One of the most amusing but least funny of all the analyses of campaign politics to date was the comparison of Barack Obama and Hillary Clinton before the Iowa/New Hampshire primaries.
The criticism of Clinton was that she was hard and cold. She appealed to strategy and reason, it seems. She didn't laugh right or smile right or talk in the right register. She wanted to discuss particular programs and experience instead of being more "likable." She wanted to talk about the problems we're having and what she thought would fix them.
Obama, on the other hand - ironically -- appealed to the heart. He wanted to talk about the need for change. He appealed to good old-fashioned Americanism, the melting pot, can-do (Yes, we can!) world of national unity and compassionate vision.
There was no applause for her rationality, no criticism of his sensitive and stirring appeals, no acknowledgment of her concern for people- problems, no derision of his vocal register.
He was, that is, what every woman is afraid to be: emotional.

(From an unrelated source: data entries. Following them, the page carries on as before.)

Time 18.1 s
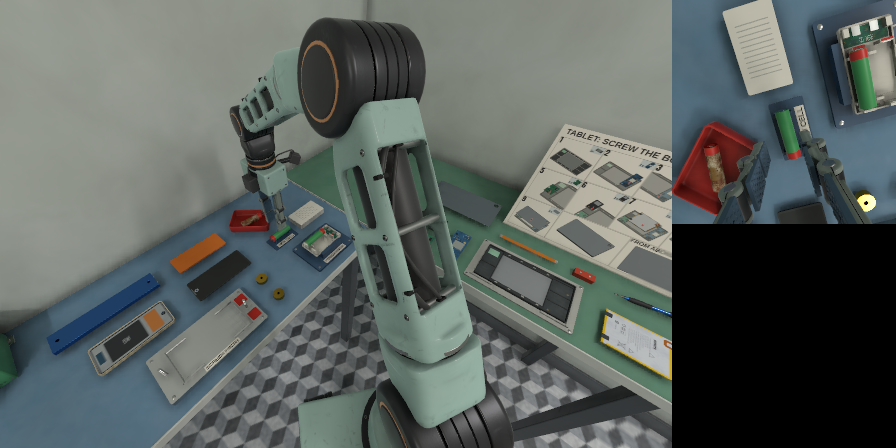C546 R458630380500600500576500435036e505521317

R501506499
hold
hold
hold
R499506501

And not a word of criticism came from it.
And then the change: When asked how she felt about being criticized for being unemotional, she said, "It hurts my feelings." And, to their eternal credit, the audience laughed.
And when she lost in Iowa, they asked her why she stayed in the race when she seemed to be losing so much ground so quickly and with tears in her eyes, she said, "(What happens to this country) is personal to me ..." And the country blinked.
Apparently, the old categories of hard vs. soft, rational vs. emotional and who is allowed to be them is shifting in the wind.
So now the argument is emerging that some women leaders -- the few of them that history provides us -- haven't been so good. So why haven't we heard any of them argue, on the other hand, that we shouldn't elect a man because all the male leaders we've had around the world, over the ages, then and now haven't been so good either.
Obviously, the old reasons for why we do or don't elect someone aren't as convincing, aren't as certain anymore as they used to be.
Maybe we ought to just start listening to what our candidates say about how they will do all the things they promise to do and then, male and female, female and male, make up our own minds -- whatever their color, whatever their sex -- whether what they're promising is necessary, is doable, is important to us or not. In fact, maybe we ought to just listen to them to see if they're really promising anything or not.
From where I stand, how people vote is becoming less and less important than why people vote for the candidates they do.
The analysts tell us, for instance, that people voted for George Bush because they saw him as "likable," as someone you'd "want to have a beer with." Al Gore, it seems, wasn't the pub-crawling, beer-drinking type. He was "stiff," we said. And as a result, we turned down a potential Nobel Peace Prize winner for a winsome warrior. Five years of war later and over 600,000 Iraqi and almost 4,000 U.S. military dead, makes you wonder, doesn't it?
This time it could even be worse. We could turn down a good president now simply because the candidate is either a gender we don't like or a color we don't accept. Then, what we'll get from voters who are both sexist and racist at the same time, I shudder to even imagine.